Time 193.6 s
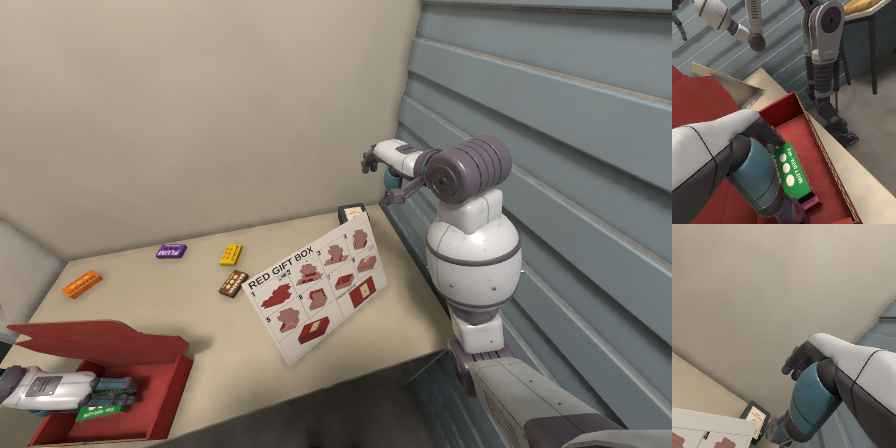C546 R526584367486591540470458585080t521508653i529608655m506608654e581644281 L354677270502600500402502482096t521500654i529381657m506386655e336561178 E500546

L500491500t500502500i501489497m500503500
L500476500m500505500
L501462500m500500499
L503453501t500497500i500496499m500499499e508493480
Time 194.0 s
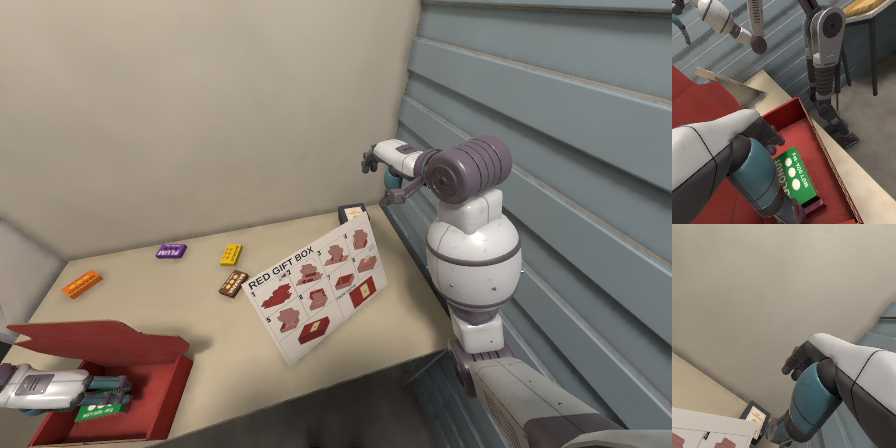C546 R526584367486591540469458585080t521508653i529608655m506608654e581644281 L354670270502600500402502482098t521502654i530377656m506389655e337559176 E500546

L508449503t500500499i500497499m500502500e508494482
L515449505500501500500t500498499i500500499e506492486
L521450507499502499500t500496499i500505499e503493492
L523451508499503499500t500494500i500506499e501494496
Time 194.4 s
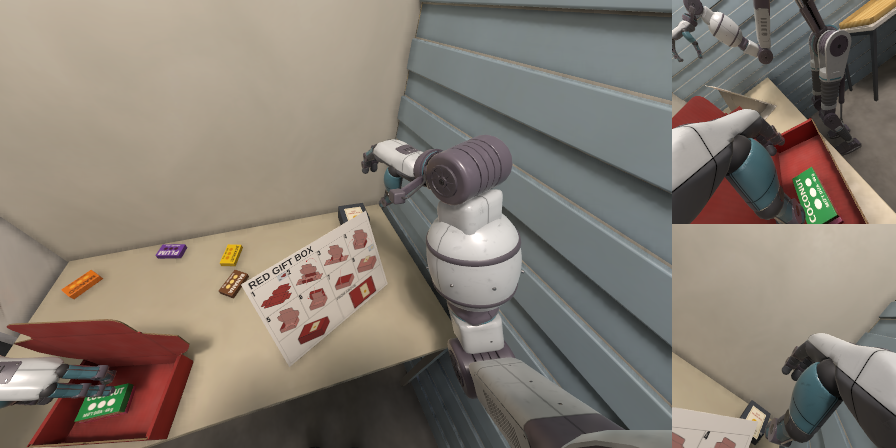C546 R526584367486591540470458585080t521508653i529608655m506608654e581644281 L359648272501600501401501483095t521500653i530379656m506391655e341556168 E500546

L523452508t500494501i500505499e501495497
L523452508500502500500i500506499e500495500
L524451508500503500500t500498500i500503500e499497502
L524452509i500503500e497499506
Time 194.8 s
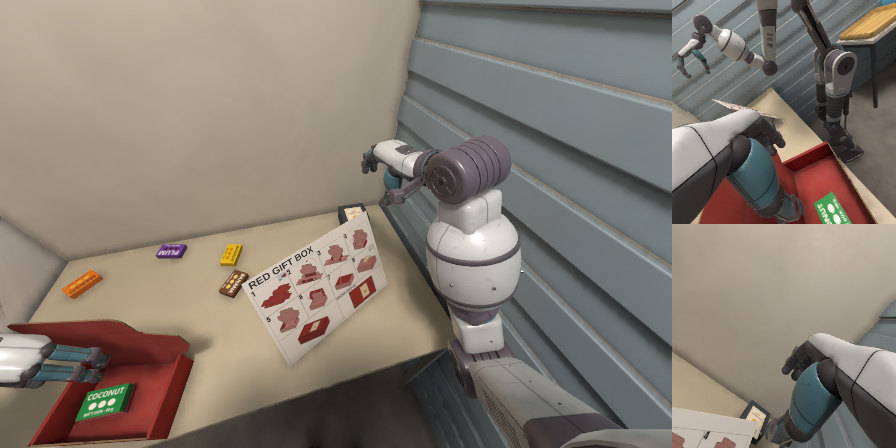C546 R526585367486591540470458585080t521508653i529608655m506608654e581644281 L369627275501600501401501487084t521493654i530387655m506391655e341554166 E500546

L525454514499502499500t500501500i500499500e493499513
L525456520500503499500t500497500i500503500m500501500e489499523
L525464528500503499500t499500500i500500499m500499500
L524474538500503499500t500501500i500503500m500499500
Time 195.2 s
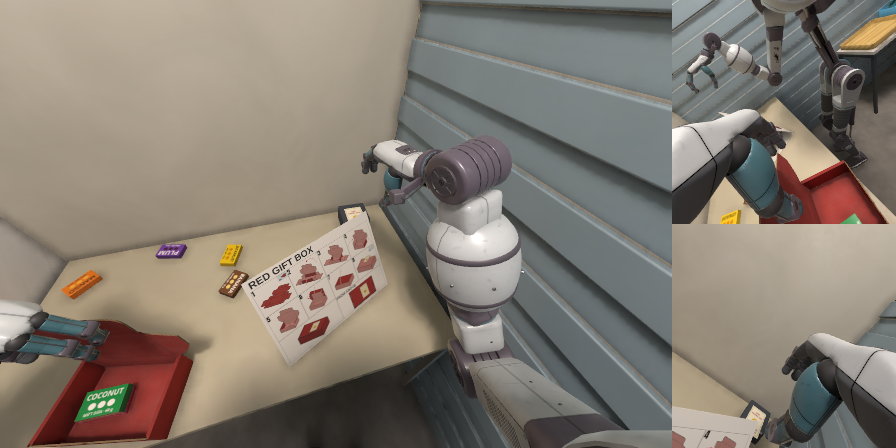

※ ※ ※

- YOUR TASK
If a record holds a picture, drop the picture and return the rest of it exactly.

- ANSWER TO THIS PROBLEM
Time 193.6 s
C546 R526584367486591540470458585080t521508653i529608655m506608654e581644281 L354677270502600500402502482096t521500654i529381657m506386655e336561178 E500546

L500491500t500502500i501489497m500503500
L500476500m500505500
L501462500m500500499
L503453501t500497500i500496499m500499499e508493480
Time 194.0 s
C546 R526584367486591540469458585080t521508653i529608655m506608654e581644281 L354670270502600500402502482098t521502654i530377656m506389655e337559176 E500546

L508449503t500500499i500497499m500502500e508494482
L515449505500501500500t500498499i500500499e506492486
L521450507499502499500t500496499i500505499e503493492
L523451508499503499500t500494500i500506499e501494496
Time 194.4 s
C546 R526584367486591540470458585080t521508653i529608655m506608654e581644281 L359648272501600501401501483095t521500653i530379656m506391655e341556168 E500546

L523452508t500494501i500505499e501495497
L523452508500502500500i500506499e500495500
L524451508500503500500t500498500i500503500e499497502
L524452509i500503500e497499506
Time 194.8 s
C546 R526585367486591540470458585080t521508653i529608655m506608654e581644281 L369627275501600501401501487084t521493654i530387655m506391655e341554166 E500546

L525454514499502499500t500501500i500499500e493499513
L525456520500503499500t500497500i500503500m500501500e489499523
L525464528500503499500t499500500i500500499m500499500
L524474538500503499500t500501500i500503500m500499500
Time 195.2 s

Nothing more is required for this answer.